While the second suggestion is right (in-place sets should not be used for iterating over their content), the first one (added in #4768) is a very bad advice. In the case of a membership lookup a set is faster, compiled as a frozenset by Python, and the right tool for the job.

I would suggest that this commit be reverted before the release as it encourages bad practices. A new style check could rather suggest to replace in-place lists and tuples in membership tests by sets when the data type is known to be hashable (as strings or numbers are for example).

Configuration

No response

Command used

pylint /tmp/t.py

Pylint output

************* Module t
/tmp/t.py:2:12: R6102: Consider using an in-place tuple instead of set (consider-using-tuple)
/tmp/t.py:6:13: R6102: Consider using an in-place tuple instead of set (consider-using-tuple)

Expected behavior

I would expect to see the second suggestion (which is sound), and not the first one (which is a bad advice).

Pylint version

pylint 2.10.0-dev0 (5e5f48d05fb6f1322a7420d6ea7586966b08f80a)

OS / Environment

ArchLinux

Additional dependencies

No response

The text was updated successfully, but these errors were encountered:

Pierre-Sassoulas · 2021-07-30T07:40:07Z

Hey thank you for opening the issue. Do you have a source for the performance comparison between the two ?

samueltardieu · 2021-07-30T07:52:43Z

>>> def in_set(a): return a in {"abc", "def", "ghi", "klm", "nop"}
...
>>> def in_tuple(a): return a in ("abc", "def", "ghi", "klm", "nop")
...
>>> from timeit import timeit
>>> timeit(lambda: in_set("foobar"))
0.08363517999532633
>>> timeit(lambda: in_tuple("foobar"))
0.1204142420028802

Using tuples (or lists for that matter) instead of sets require that comparisons are done sequentially until the member is found or the tuple.
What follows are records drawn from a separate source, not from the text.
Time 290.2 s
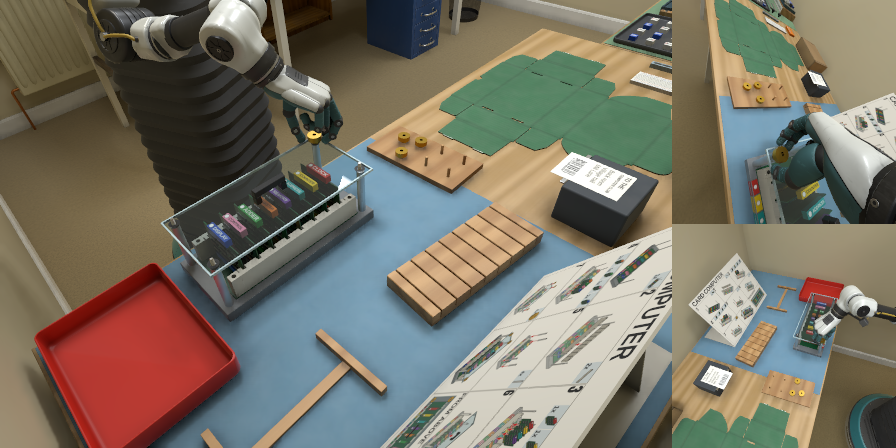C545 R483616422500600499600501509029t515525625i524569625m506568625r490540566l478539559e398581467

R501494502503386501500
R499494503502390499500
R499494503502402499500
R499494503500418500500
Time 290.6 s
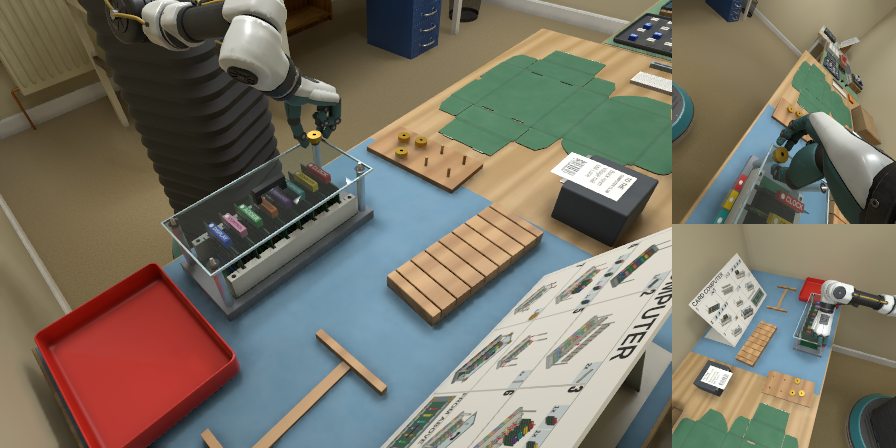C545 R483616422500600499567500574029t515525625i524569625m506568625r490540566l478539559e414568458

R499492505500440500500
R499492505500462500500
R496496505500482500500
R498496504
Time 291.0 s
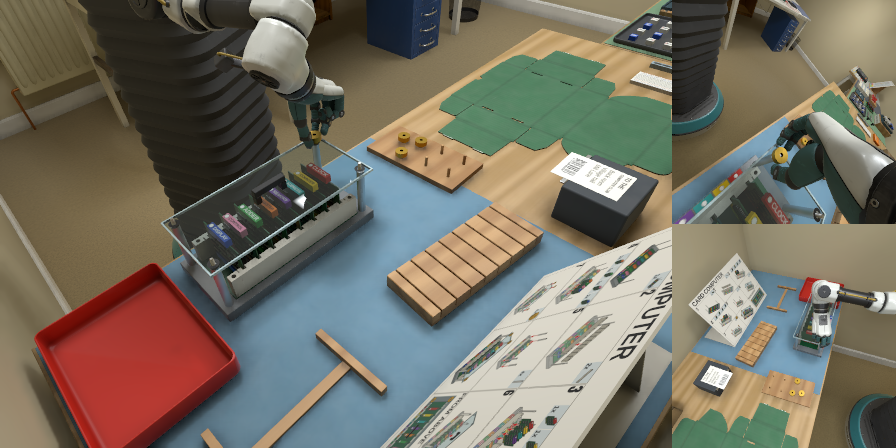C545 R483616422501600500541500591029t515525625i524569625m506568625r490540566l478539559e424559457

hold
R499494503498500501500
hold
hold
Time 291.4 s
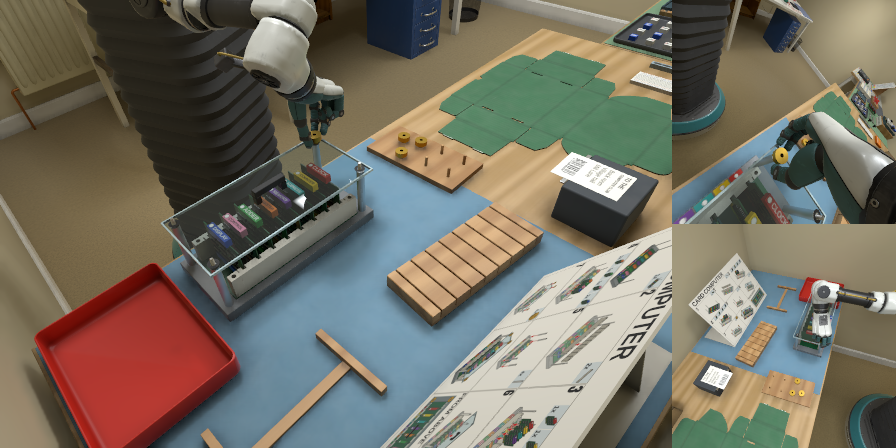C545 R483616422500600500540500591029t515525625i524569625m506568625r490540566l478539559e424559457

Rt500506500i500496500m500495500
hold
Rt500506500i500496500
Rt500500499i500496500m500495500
Also, using tuples or lists requires placing the expected-most-often-found elements first as they will be compared first, while in a set a hash comparison will find the matching element (or the absence of the key) in few operations.

As is documented in Python source Objects/setobject.c:

   Use cases for sets differ considerably from dictionaries where looked-up
   keys are more likely to be present.  In contrast, sets are primarily
   about membership testing where the presence of an element is not known in
   advance.  Accordingly, the set implementation needs to optimize for both
   the found and not-found case.

Looking up a non-existing member is the worst case when using tuples or lists because all elements must be compared to the looked-up key before declaring it a miss, while sets are also optimized for this use-case.
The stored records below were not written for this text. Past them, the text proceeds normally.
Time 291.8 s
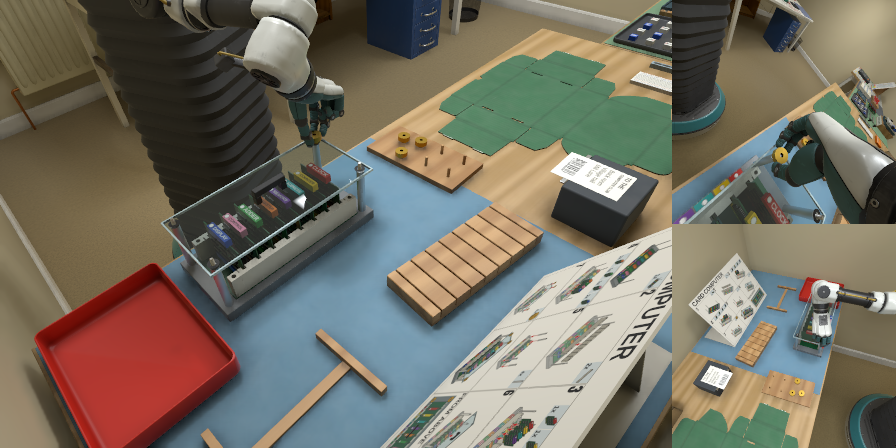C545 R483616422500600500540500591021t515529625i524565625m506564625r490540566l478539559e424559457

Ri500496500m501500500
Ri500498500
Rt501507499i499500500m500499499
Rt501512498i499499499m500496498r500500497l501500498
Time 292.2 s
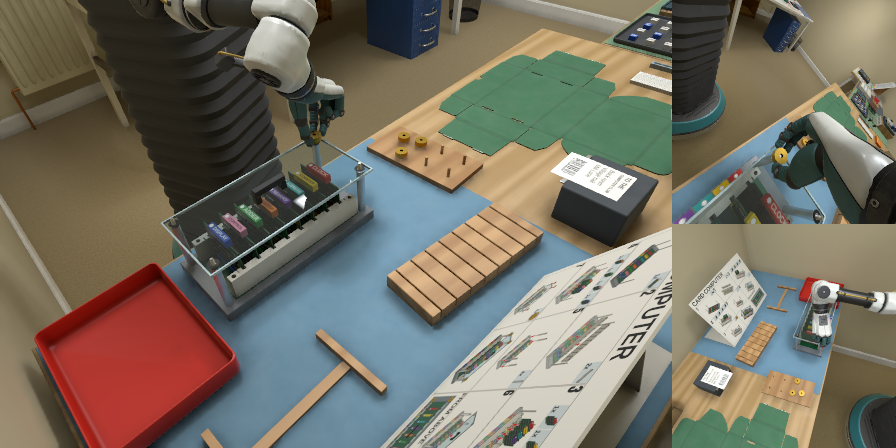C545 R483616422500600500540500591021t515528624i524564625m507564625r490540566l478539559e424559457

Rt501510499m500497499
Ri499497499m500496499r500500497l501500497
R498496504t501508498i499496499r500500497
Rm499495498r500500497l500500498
samueltardieu · 2021-07-30T07:59:46Z

Note that a set lookup is amortized O(1) while tuple and list lookup is O(n). However, when n is small of course it makes no sense to compare costs this way, and this is not what I'm doing in the comment above. Python set objects (and particularly frozenset objects) are optimized for this particular use case including for small collections with very few objects.

Also, I've seen many code fragments looking like:

if s in {"abc", "def", "ghi"}:
  do_something(s)
elif s in {"jkl", "mno", "por"}:
  do_something_else(s)

One must realize that s hash is computed only once and cached into the str structure. Look for "por" or for an non-existing member takes 6 comparisons instead of two optimized set lookups.
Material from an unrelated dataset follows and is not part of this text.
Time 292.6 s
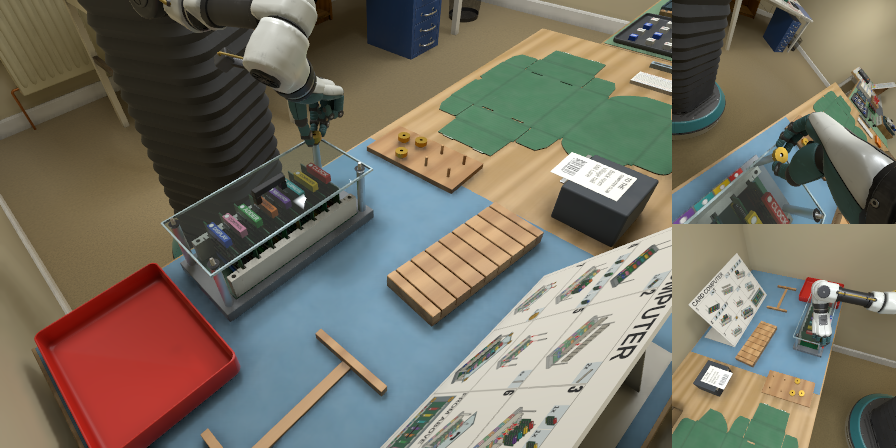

cdce8p · 2021-07-30T09:41:19Z

As I have explained here before, the main reason for this change wasn't performance, but rather code style. That's also why I added it to the optional CodeStyleExtension. As it says in the documentation

Checkers that can improve code consistency. As such they don't necessarily provide a performance benefit and are often times opinionated.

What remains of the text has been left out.